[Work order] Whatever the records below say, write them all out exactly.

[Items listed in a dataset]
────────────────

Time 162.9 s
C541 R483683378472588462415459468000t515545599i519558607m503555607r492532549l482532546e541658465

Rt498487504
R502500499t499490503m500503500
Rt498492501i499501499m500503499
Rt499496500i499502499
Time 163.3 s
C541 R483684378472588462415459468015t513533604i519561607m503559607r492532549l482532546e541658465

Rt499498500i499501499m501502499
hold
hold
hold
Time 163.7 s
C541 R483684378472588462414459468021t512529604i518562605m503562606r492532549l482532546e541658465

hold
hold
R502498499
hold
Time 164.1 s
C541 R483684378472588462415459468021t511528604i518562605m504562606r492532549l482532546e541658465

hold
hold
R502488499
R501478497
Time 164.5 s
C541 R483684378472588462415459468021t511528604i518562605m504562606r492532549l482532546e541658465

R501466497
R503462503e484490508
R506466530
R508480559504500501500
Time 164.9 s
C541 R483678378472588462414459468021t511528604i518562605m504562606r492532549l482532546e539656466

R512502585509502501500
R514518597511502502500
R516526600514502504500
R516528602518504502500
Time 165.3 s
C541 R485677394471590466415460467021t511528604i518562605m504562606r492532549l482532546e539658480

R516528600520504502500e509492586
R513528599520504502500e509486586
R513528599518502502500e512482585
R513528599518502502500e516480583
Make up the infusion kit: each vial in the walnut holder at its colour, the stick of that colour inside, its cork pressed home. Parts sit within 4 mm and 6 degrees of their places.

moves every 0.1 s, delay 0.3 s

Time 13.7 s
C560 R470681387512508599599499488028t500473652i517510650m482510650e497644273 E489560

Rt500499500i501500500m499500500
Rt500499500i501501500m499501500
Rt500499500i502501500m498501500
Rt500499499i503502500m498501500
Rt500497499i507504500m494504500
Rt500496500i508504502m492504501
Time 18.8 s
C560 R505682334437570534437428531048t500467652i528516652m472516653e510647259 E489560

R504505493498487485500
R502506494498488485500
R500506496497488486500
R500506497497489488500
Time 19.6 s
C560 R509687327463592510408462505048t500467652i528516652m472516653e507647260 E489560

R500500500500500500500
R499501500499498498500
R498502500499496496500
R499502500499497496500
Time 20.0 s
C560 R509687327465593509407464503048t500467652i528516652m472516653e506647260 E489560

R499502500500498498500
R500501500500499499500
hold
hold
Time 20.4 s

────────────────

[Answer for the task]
Time 162.9 s
C541 R483683378472588462415459468000t515545599i519558607m503555607r492532549l482532546e541658465

Rt498487504
R502500499t499490503m500503500
Rt498492501i499501499m500503499
Rt499496500i499502499
Time 163.3 s
C541 R483684378472588462415459468015t513533604i519561607m503559607r492532549l482532546e541658465

Rt499498500i499501499m501502499
hold
hold
hold
Time 163.7 s
C541 R483684378472588462414459468021t512529604i518562605m503562606r492532549l482532546e541658465

hold
hold
R502498499
hold
Time 164.1 s
C541 R483684378472588462415459468021t511528604i518562605m504562606r492532549l482532546e541658465

hold
hold
R502488499
R501478497
Time 164.5 s
C541 R483684378472588462415459468021t511528604i518562605m504562606r492532549l482532546e541658465

R501466497
R503462503e484490508
R506466530
R508480559504500501500
Time 164.9 s
C541 R483678378472588462414459468021t511528604i518562605m504562606r492532549l482532546e539656466

R512502585509502501500
R514518597511502502500
R516526600514502504500
R516528602518504502500
Time 165.3 s
C541 R485677394471590466415460467021t511528604i518562605m504562606r492532549l482532546e539658480

R516528600520504502500e509492586
R513528599520504502500e509486586
R513528599518502502500e512482585
R513528599518502502500e516480583
Make up the infusion kit: each vial in the walnut holder at its colour, the stick of that colour inside, its cork pressed home. Parts sit within 4 mm and 6 degrees of their places.

moves every 0.1 s, delay 0.3 s

Time 13.7 s
C560 R470681387512508599599499488028t500473652i517510650m482510650e497644273 E489560

Rt500499500i501500500m499500500
Rt500499500i501501500m499501500
Rt500499500i502501500m498501500
Rt500499499i503502500m498501500
Rt500497499i507504500m494504500
Rt500496500i508504502m492504501
Time 18.8 s
C560 R505682334437570534437428531048t500467652i528516652m472516653e510647259 E489560

R504505493498487485500
R502506494498488485500
R500506496497488486500
R500506497497489488500
Time 19.6 s
C560 R509687327463592510408462505048t500467652i528516652m472516653e507647260 E489560

R500500500500500500500
R499501500499498498500
R498502500499496496500
R499502500499497496500
Time 20.0 s
C560 R509687327465593509407464503048t500467652i528516652m472516653e506647260 E489560

R499502500500498498500
R500501500500499499500
hold
hold
Time 20.4 s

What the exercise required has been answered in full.